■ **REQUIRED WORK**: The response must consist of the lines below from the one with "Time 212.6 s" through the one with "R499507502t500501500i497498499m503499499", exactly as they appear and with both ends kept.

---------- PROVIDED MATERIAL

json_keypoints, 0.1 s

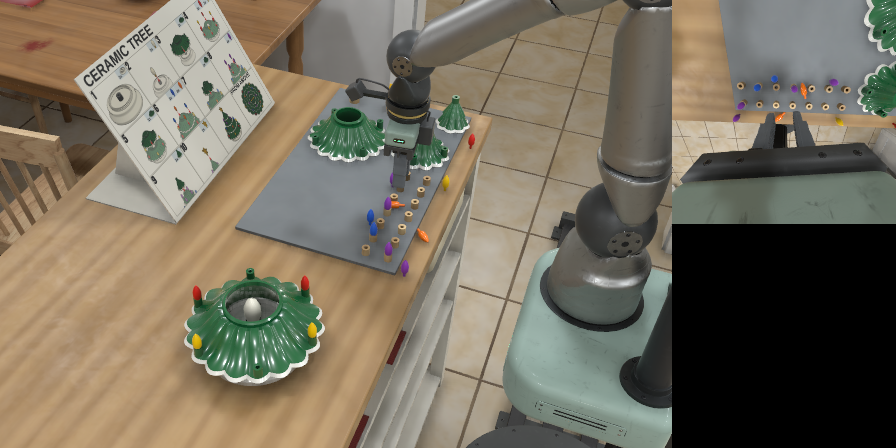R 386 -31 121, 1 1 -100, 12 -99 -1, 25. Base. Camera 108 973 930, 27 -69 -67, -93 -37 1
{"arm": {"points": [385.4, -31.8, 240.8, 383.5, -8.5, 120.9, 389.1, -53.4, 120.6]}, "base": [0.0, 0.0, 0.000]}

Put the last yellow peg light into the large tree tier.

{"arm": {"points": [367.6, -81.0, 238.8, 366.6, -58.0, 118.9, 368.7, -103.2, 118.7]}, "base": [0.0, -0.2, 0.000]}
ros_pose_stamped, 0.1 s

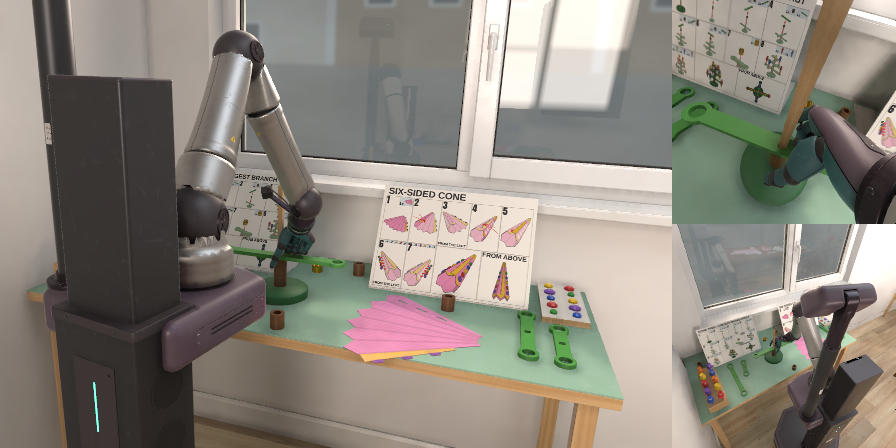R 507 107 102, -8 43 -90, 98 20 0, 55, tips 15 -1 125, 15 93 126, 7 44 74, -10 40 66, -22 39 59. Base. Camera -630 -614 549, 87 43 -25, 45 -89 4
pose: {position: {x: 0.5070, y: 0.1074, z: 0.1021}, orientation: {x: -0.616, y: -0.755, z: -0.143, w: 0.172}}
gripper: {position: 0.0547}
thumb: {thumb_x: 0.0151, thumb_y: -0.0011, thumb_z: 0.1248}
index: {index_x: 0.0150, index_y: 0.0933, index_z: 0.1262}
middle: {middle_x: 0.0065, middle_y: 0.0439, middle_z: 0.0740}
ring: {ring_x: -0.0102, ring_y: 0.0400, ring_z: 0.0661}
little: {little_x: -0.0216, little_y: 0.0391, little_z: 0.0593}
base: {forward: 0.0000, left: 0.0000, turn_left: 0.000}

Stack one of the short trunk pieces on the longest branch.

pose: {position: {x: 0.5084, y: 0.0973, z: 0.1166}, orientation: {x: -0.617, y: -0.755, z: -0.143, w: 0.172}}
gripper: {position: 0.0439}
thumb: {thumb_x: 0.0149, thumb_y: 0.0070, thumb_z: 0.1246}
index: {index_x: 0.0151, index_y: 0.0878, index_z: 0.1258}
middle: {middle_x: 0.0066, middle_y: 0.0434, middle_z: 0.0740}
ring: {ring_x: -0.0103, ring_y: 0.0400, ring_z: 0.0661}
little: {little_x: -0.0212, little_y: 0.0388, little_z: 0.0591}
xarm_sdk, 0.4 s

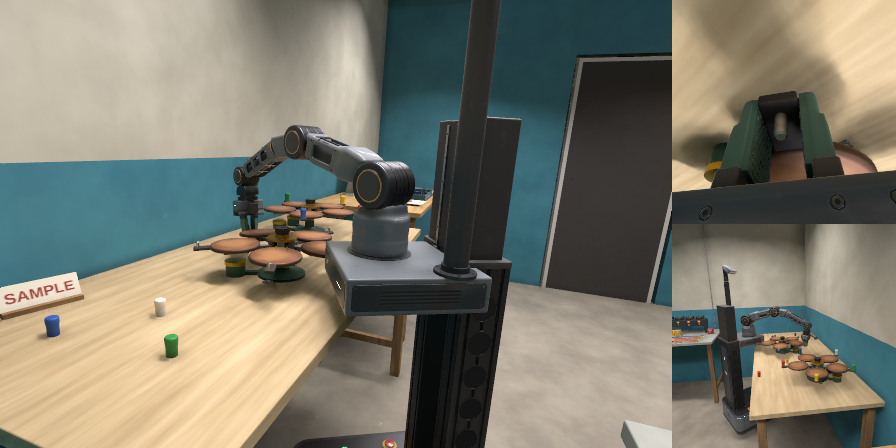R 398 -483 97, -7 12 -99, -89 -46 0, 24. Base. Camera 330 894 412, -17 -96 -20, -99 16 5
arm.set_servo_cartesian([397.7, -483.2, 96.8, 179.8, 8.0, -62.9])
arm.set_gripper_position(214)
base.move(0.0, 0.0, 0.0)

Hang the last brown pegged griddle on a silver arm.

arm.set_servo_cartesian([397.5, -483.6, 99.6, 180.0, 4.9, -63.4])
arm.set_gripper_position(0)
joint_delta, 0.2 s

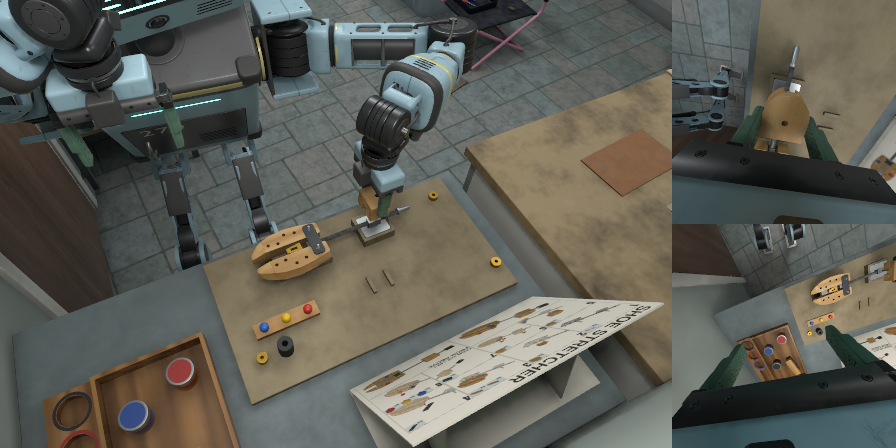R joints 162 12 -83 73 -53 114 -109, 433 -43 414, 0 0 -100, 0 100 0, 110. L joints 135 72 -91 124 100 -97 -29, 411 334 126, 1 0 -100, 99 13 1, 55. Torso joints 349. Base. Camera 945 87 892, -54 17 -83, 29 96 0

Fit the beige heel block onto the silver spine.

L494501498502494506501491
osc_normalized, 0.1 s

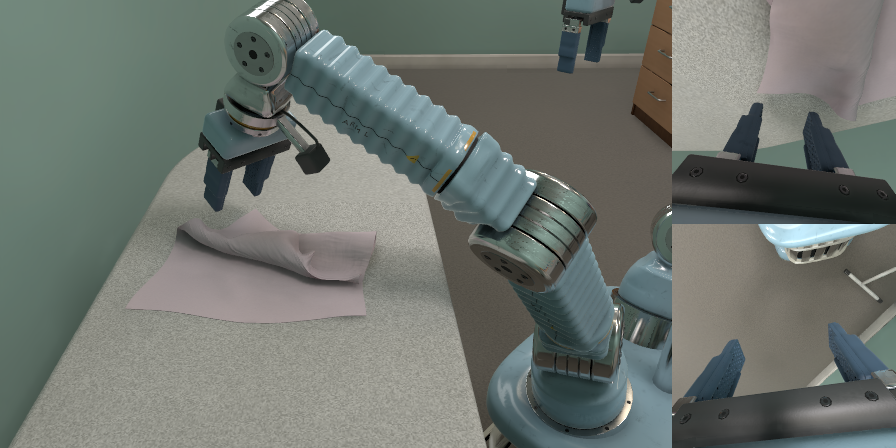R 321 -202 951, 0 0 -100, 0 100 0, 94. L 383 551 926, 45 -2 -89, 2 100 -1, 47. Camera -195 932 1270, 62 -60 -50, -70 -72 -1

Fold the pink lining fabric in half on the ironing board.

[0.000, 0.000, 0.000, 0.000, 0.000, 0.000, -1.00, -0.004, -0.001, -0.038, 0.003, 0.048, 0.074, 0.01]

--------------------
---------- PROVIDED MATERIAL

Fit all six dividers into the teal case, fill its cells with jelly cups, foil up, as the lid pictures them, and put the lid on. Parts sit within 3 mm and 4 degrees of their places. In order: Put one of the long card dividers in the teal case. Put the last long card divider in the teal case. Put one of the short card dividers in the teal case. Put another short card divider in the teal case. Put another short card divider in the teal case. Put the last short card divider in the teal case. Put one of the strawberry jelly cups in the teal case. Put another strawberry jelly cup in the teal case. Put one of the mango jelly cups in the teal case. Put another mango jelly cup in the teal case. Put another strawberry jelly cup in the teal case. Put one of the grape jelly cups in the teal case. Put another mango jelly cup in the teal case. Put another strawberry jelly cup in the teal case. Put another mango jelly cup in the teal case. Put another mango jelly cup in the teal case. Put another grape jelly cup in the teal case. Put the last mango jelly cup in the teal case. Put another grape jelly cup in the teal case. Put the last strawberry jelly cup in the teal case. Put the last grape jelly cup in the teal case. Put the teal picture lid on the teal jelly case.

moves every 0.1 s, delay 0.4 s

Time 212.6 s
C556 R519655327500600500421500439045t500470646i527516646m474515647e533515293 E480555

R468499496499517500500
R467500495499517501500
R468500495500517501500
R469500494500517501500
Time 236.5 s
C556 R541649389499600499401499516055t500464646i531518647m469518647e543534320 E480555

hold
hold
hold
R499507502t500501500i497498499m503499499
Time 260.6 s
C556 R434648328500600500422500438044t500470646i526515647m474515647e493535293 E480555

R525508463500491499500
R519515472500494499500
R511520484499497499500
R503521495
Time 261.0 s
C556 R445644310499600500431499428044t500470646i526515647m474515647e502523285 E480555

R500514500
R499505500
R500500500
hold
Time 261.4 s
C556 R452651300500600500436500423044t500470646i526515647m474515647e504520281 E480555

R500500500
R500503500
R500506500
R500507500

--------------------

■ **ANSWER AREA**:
Time 212.6 s
C556 R519655327500600500421500439045t500470646i527516646m474515647e533515293 E480555

R468499496499517500500
R467500495499517501500
R468500495500517501500
R469500494500517501500
Time 236.5 s
C556 R541649389499600499401499516055t500464646i531518647m469518647e543534320 E480555

hold
hold
hold
R499507502t500501500i497498499m503499499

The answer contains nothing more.